Jojo dropped the newspaper with a start, and it fell open on the floor. Victor, having hung up the receiver, was hurriedly pulling up a chair for the Comtesse. Ignoring his gesture, she extracted a lorgnette from her reticule, bent down and began reading an article out loud:
‘Macabre dawn discovery. A young woman was found strangled, her face disfigured by acid, lying at Killer’s Crossing, between Boulevard Montmartre and Boulevard Poissonière. She was wearing …’
‘These rags are sickening!’ cried the Comtesse, standing bolt upright. ‘Gore is all that interests them! If it isn’t train crashes and executions, it’s murder! And it is contaminating our literature. This article is as grotesque as the latest novel of Monsieur Huysmans!’
‘Are you referring to The Damned?’ Victor asked.
‘I am indeed. Monsieur Huysmans might one day regret having written it. Many of his admirers, Monsieur Legris, already regret having read it. Poor France!’
She exited imperiously before Kenji, who had stood to attention, had a chance to say goodbye.
‘Was she referring to Monsieur Anatole?’
‘She was lamenting the moral state of the country,’ Victor replied wearily. ‘Would you go and buy me a cigar, Joseph?’
Jojo grabbed his newspaper, relieved to have an excuse to slip away. Kenji watched him leave and then went upstairs under the pretext of writing a letter. He stood at his desk, fiddling with the corner of his blotter and idly contemplating a very fine ink-on-silk drawing of Mount Fuji by Kanõ Tanyu,10 which he planned to frame. Through his clouded vision, the volcano took on the form of an enormous, snow-capped shoe. What had he done with the shoe that had given him such a fright? He seemed to recall having dropped it in the bookshop, or had he left it in the carriage? He had nearly asked Joseph, but stopped himself just in time, for that would have meant mentioning Iris. The events of the previous evening had been so confused! His panic when he had recognised the shoe Joseph had proffered as one he had bought in London; his frantic race to the Bontemps Boarding School, expecting to learn some tragic piece of news; his dread of revealing his secret to Victor; his relief when Iris came running towards him, overjoyed at his surprise visit, and the explanation she had given for the lost shoe. He had been awake all night rehearsing the conversation he had now resolved to have with Victor, which he had put off for so long.

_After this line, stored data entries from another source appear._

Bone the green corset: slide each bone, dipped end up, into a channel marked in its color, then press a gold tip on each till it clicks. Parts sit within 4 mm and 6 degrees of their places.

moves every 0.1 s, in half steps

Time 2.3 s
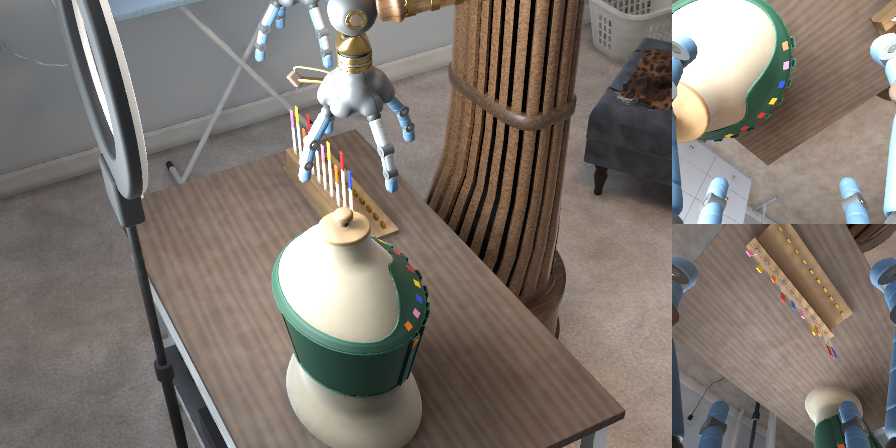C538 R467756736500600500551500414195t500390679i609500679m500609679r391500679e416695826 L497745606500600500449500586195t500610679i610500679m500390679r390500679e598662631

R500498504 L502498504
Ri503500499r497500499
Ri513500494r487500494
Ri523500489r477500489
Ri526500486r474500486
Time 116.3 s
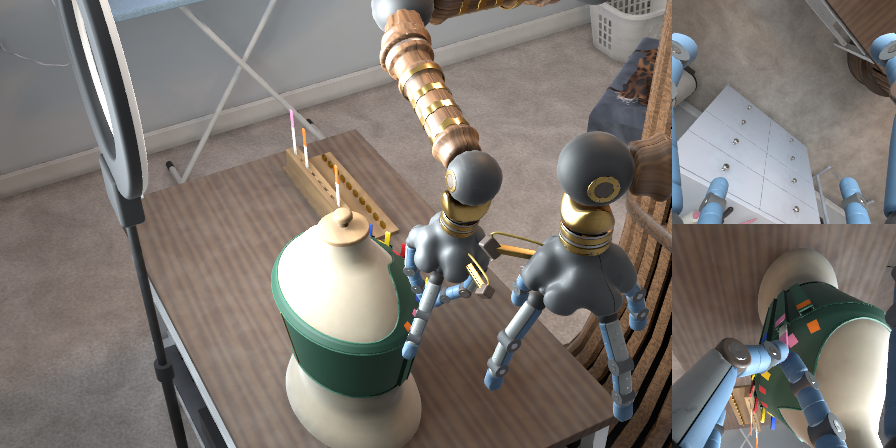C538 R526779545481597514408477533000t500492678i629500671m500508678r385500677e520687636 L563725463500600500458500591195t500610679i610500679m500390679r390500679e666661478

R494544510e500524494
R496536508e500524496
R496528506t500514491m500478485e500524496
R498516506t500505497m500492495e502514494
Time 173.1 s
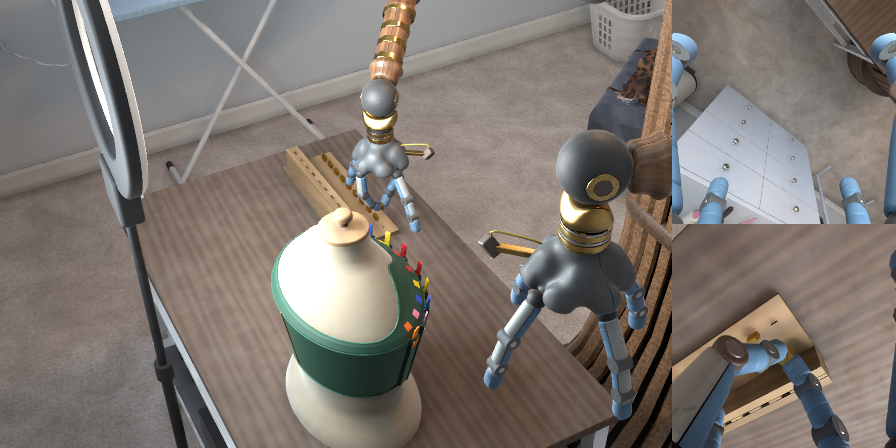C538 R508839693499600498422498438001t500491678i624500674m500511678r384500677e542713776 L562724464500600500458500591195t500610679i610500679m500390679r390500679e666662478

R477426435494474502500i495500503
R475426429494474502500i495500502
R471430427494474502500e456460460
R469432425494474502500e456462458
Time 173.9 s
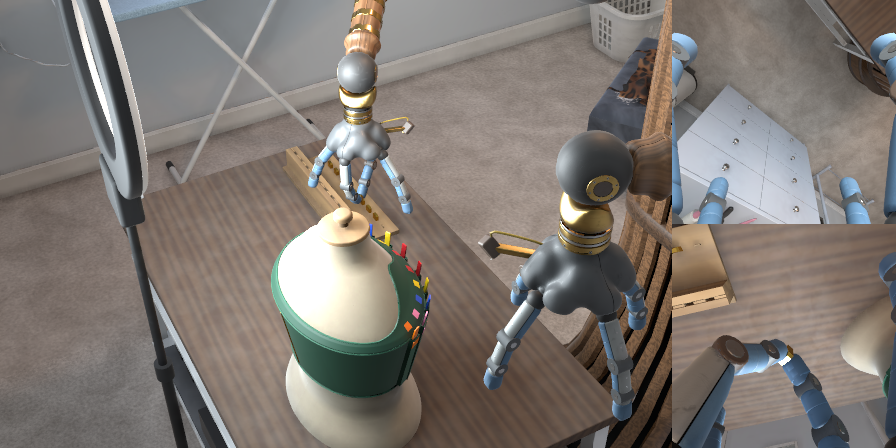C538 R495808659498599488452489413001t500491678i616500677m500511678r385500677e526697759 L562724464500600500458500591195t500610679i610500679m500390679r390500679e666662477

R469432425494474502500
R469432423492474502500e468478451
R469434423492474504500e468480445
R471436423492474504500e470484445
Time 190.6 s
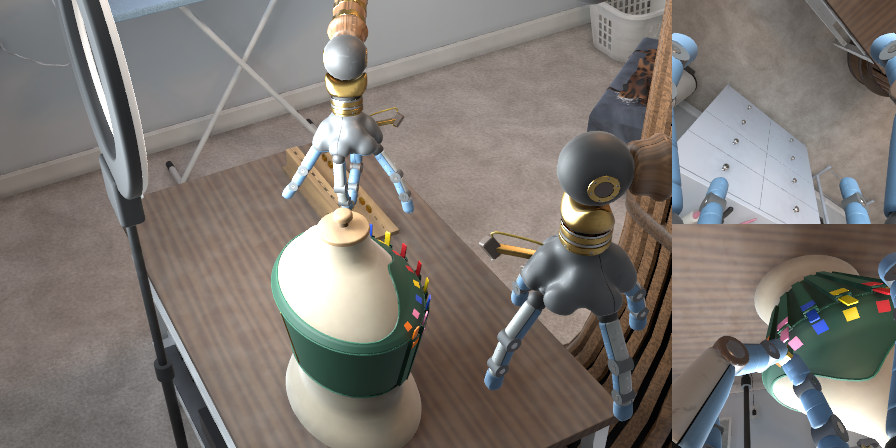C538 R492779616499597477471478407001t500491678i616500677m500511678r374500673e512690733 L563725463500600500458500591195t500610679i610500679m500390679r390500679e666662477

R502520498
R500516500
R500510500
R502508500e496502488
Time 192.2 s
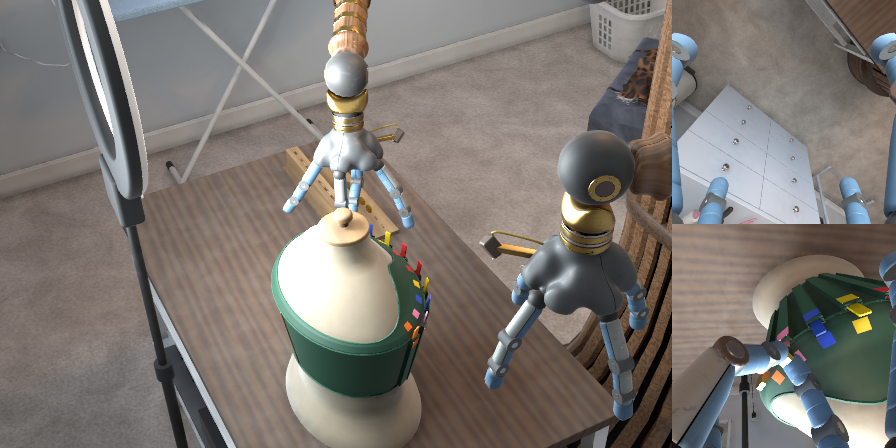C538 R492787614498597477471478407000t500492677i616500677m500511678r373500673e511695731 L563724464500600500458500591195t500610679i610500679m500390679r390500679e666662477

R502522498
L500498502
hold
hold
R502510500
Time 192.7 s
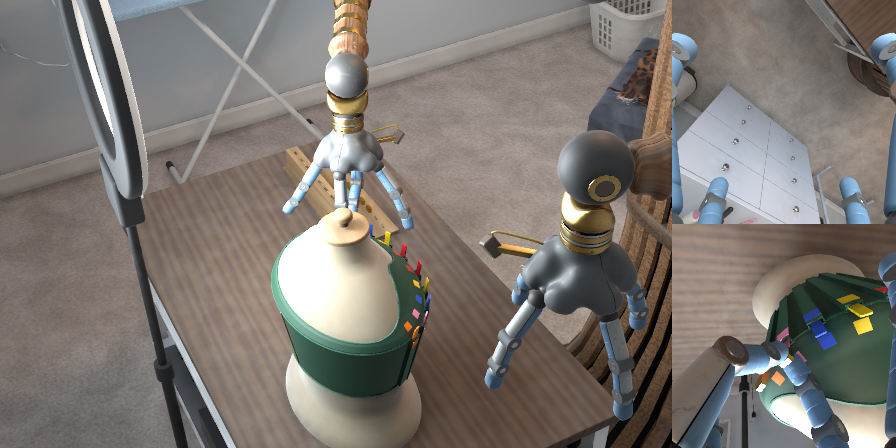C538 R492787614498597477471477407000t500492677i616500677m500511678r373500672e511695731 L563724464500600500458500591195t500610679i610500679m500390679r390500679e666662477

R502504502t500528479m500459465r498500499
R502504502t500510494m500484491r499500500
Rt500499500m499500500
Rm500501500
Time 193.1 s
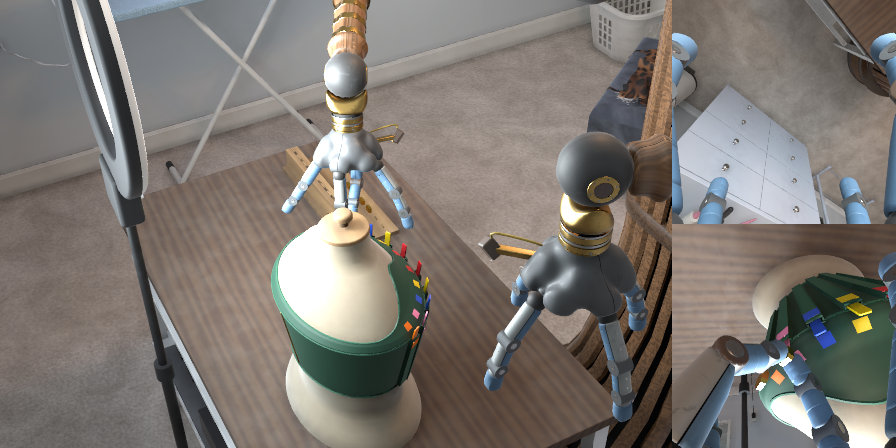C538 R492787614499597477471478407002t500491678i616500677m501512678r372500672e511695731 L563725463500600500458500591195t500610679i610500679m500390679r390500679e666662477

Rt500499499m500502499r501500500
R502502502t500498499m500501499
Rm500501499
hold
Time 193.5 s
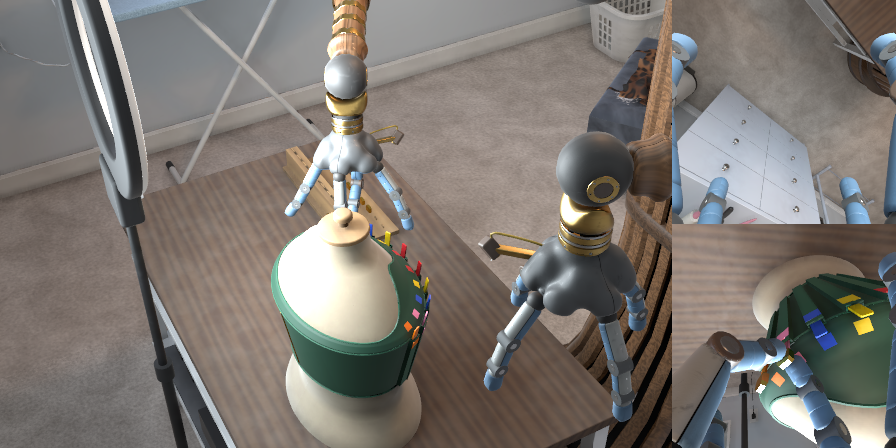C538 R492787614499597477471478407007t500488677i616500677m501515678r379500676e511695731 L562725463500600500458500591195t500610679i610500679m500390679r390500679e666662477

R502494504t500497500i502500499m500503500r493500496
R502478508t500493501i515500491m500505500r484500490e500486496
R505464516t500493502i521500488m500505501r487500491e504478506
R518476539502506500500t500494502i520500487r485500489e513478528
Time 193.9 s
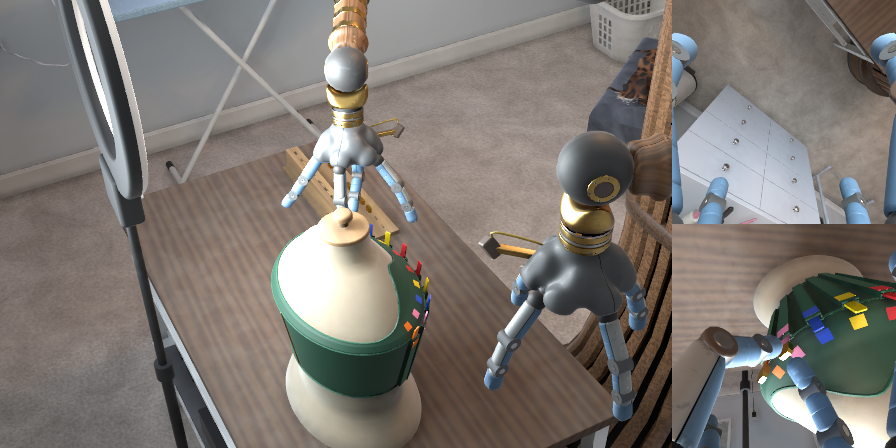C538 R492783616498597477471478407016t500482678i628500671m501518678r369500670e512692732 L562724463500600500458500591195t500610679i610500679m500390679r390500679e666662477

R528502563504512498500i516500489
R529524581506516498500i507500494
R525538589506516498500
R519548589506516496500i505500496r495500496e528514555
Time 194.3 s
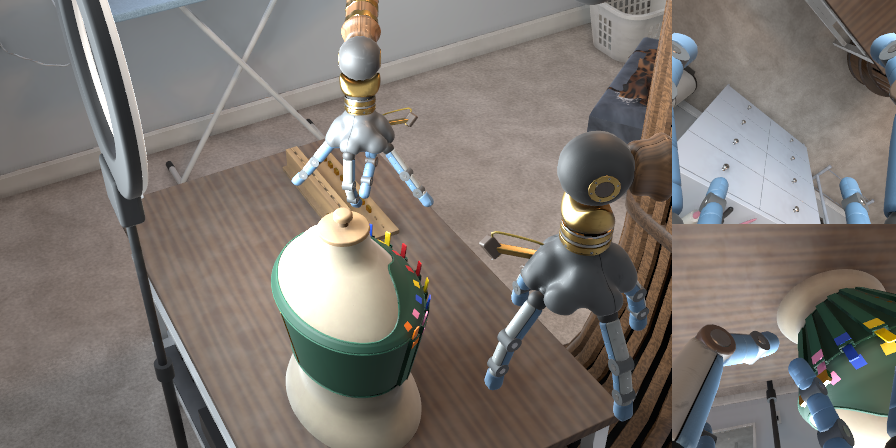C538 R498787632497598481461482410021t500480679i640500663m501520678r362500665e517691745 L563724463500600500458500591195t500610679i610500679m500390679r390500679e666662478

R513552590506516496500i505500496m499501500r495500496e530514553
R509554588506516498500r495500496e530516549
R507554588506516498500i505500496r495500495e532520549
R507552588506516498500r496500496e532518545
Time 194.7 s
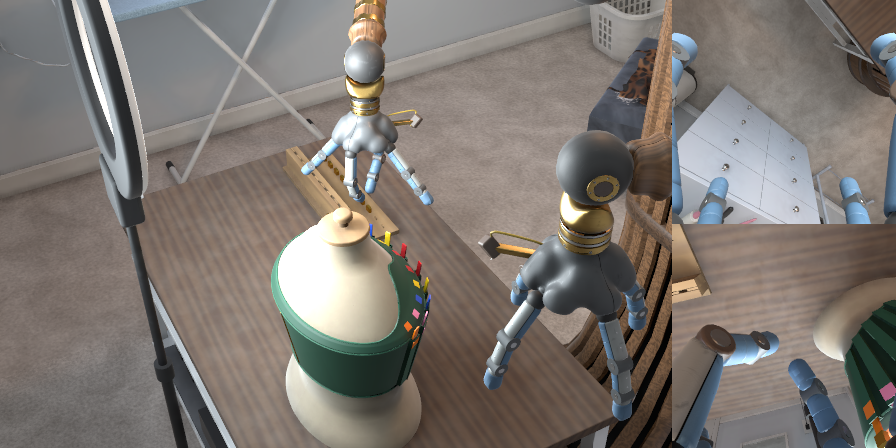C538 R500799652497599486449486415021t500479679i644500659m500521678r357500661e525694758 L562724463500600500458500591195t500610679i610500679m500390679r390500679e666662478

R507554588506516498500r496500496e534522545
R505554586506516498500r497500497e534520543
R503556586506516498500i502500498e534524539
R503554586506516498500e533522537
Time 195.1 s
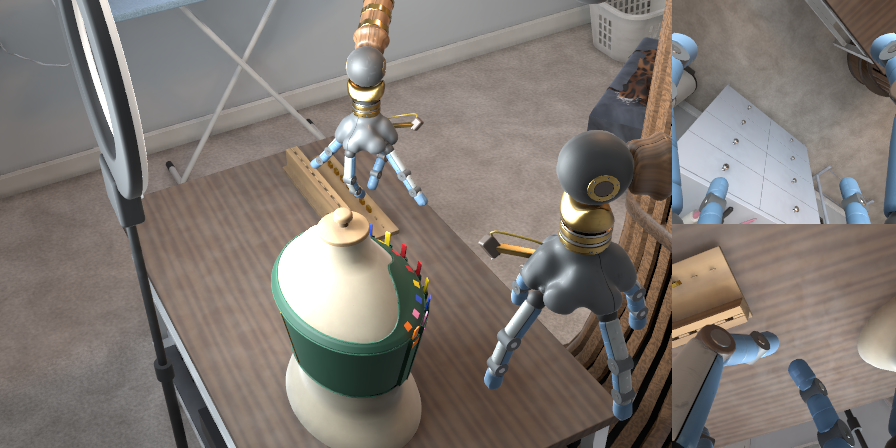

He shut himself in the bathroom, and after holding his hands under the hot-water tap for a moment placed them over his face. He looked at a photograph in an ornate frame that stood on a marble shelf above the washbasin: Daphné and Victor, London 1872. A young, dark-haired woman was lovingly embracing a boy of around twelve and staring at the camera with a dreamy expression. Kenji picked up the portrait and pressed it to his lips.